Her studio practice has focused on large-scale works for the wall in public places.  She continues to investigate hand and machine printing; dyeing; stitched embellishment; the juxtaposition of pattern and color; and the contrasts created through individual and layered materials and textures.  She has sought a personal visual repertoire––a “language”––of materials and techniques to communicate the essence of places of great natural beauty; the tantalizing mysteries of encounters with ancient scripts, petroglyphs, palimpsests, faux text, and symbols; and, images of place captured during travel by rain in the US and UK.

Her artwork has been published in the books Celebrating the Stitch; The Surface Designer’s Art; The Art Quilt; Freestyle Machine Embroidery; and Contemporary Quilt Art; and in leading craft, design, and textile art magazines such as American Craft; Fiberarts; Surface Design Journal; The Design Journal; Embroidery (U.K.); and Textile: The Journal of Cloth and Culture.  The work has been exhibited throughout the United States and in England, Ireland, Finland, Japan, South Korea, the Netherlands, the Philippines, Colombia, the International Biennial of Tapestry (Switzerland), and at The Textile Museum in Washington, DC.  She is represented in numerous private and public collections, including the Renwick Gallery of the Smithsonian.  She has taught summer workshops at Penland School of Crafts (North Carolina); Arrowmont School of Arts and Crafts (Tennessee); the Split Rock Arts Program (University of Minnesota); Haystack Mountain School of Crafts (Maine); and the Oregon College of Arts and Crafts.

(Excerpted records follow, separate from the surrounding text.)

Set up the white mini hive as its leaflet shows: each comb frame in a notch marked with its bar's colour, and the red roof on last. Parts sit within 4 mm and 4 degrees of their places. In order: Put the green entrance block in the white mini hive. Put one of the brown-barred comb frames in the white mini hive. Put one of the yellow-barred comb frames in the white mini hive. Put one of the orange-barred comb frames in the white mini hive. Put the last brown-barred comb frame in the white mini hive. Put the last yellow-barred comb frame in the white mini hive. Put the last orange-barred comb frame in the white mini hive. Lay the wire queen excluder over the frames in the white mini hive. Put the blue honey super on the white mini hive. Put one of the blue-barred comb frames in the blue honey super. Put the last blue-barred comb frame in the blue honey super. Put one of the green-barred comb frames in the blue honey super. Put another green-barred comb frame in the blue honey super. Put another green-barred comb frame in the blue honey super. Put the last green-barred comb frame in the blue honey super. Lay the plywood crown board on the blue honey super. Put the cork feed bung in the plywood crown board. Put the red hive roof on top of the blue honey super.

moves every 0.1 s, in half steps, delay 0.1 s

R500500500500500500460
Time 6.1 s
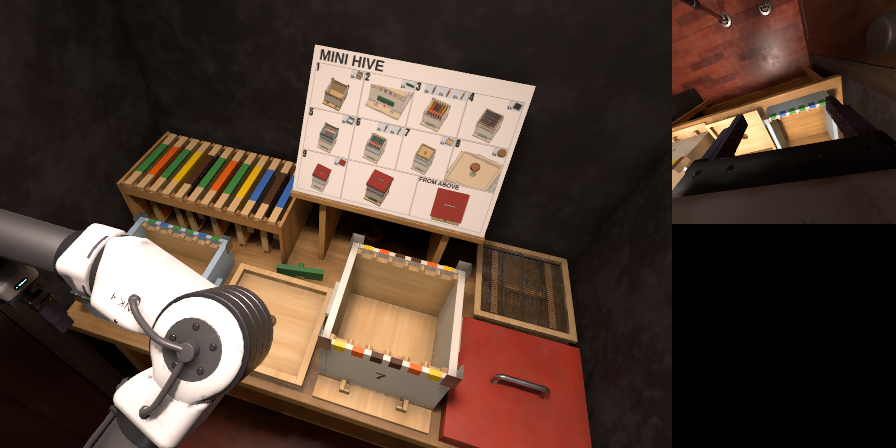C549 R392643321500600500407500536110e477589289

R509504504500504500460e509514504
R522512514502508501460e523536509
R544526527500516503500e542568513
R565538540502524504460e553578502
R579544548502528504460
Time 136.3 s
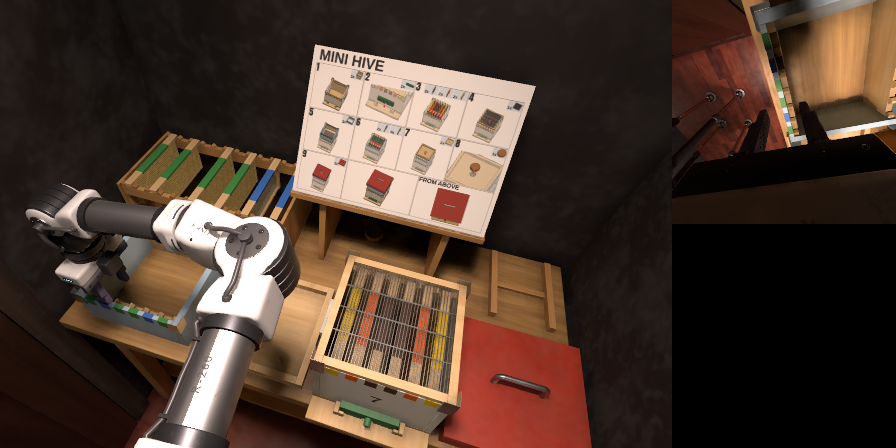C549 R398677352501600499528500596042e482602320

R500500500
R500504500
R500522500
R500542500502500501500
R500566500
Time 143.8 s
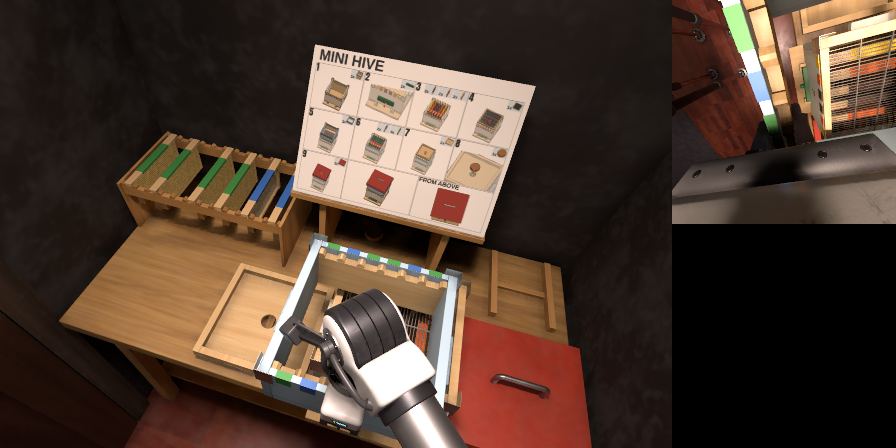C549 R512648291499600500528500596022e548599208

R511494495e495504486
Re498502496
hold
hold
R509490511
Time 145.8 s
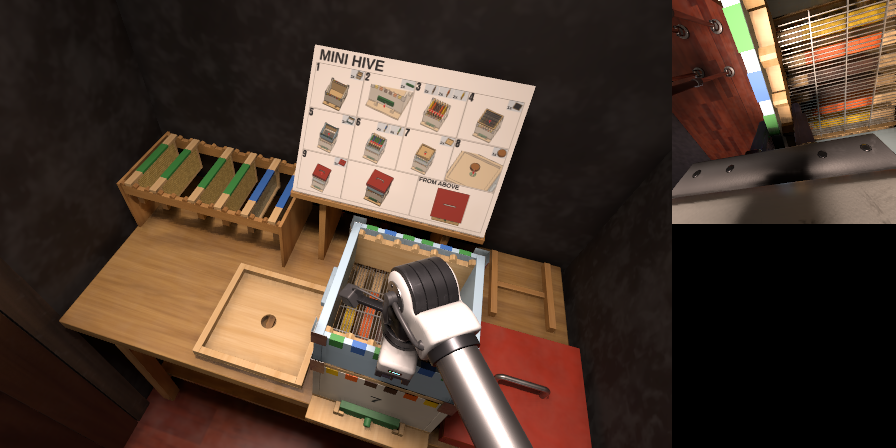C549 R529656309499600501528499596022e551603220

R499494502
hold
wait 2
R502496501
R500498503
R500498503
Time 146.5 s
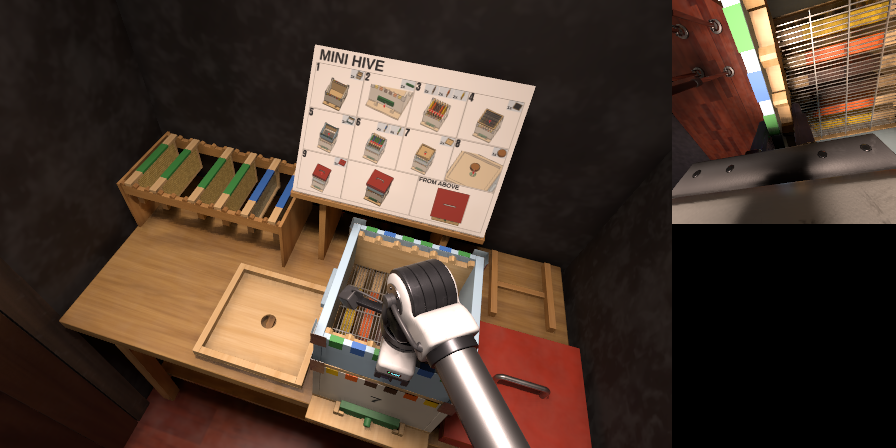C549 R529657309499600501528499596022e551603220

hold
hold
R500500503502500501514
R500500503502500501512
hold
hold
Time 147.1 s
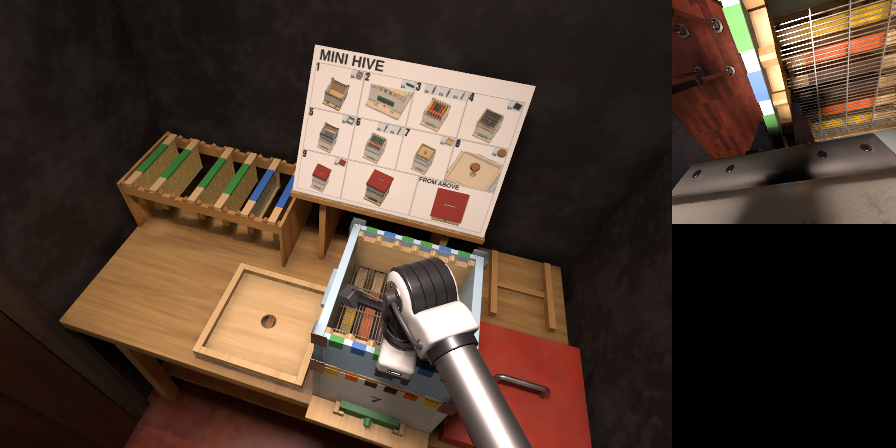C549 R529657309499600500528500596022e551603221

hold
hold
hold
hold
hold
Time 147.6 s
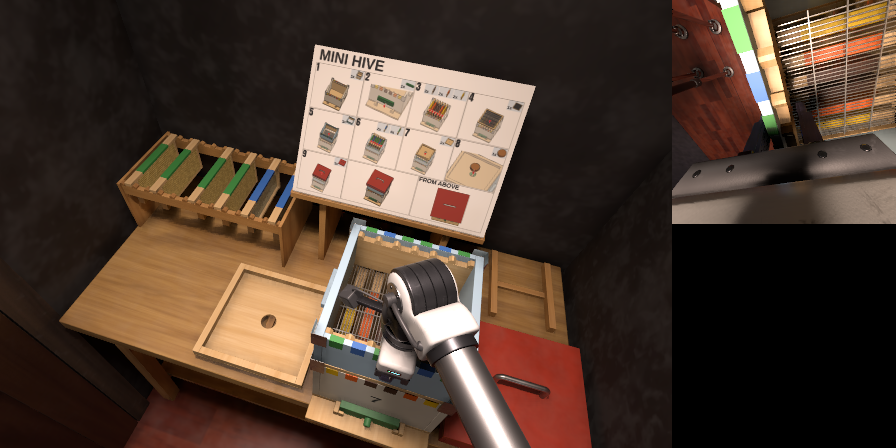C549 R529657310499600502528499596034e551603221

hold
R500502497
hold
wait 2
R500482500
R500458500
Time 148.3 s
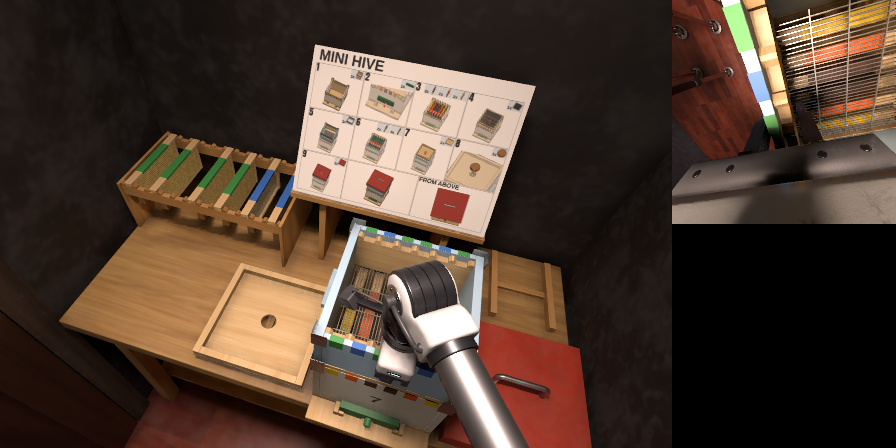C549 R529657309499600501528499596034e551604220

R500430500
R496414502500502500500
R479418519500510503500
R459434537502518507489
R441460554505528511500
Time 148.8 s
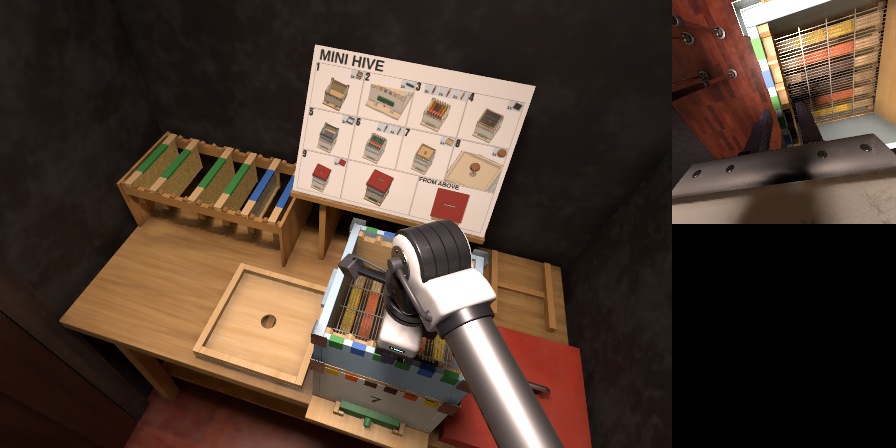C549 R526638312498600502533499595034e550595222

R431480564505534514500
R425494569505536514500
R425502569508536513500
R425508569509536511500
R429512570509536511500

She founded the Southeast Fibers Educators Association and was a three–time Visual Artist Fellow with the North Carolina Department of Cultural Resources.

 

Artist Statement

Making a textile is a kind of magic.  Early in life at home I learned sewing, knitting, crocheting, embroidering, and quilting.  Those experiences planted the seeds that have grown into my passion for making textiles by hand and my understanding of the powerful combination of materials, techniques, skill, craft, imagination, and spirit.

I make textiles because I love the rhythm of repetition and pattern, complex color contrasts, textured relief surfaces, and the feel of the materials in my hand.  I savor the slow meditation of making as an antidote to life’s rush and bustle.  I choose simple, natural materials for their honest liveliness.  I avoid trends to search for an enduring aesthetic.  While the ideas are mine, the work is not about me.  I prefer images and concepts that transcend the personal to touch universal human themes.  Fabric work has become as natural for me as breathing, and its expressions a “language” often more eloquent than speech.

I usually create multiple works in a series to explore and speak more comprehensively ideas. I sometimes use the contrast of panels in a single piece to allow the viewer multiple simultaneous glimpses: close views next to distant ones.  Recent works make reference to books or codices, with layers of marks, texts, and symbols that suggest time, memory, and the vagaries of human communication. I’ve taken my stitching on the road to capture impressions of places on my travels, then turned the same attention to the places I love in and around my own home.

My approach allows me to work with a wide variety both new and found materials, as well as a broad range of textiles techniques, including hand and machine stitching, dyeing, rusting, drawing, and digital printing on fabric.  It is the balance among different technologies, both hand and digital, that makes my current working process satisfying—and still magical.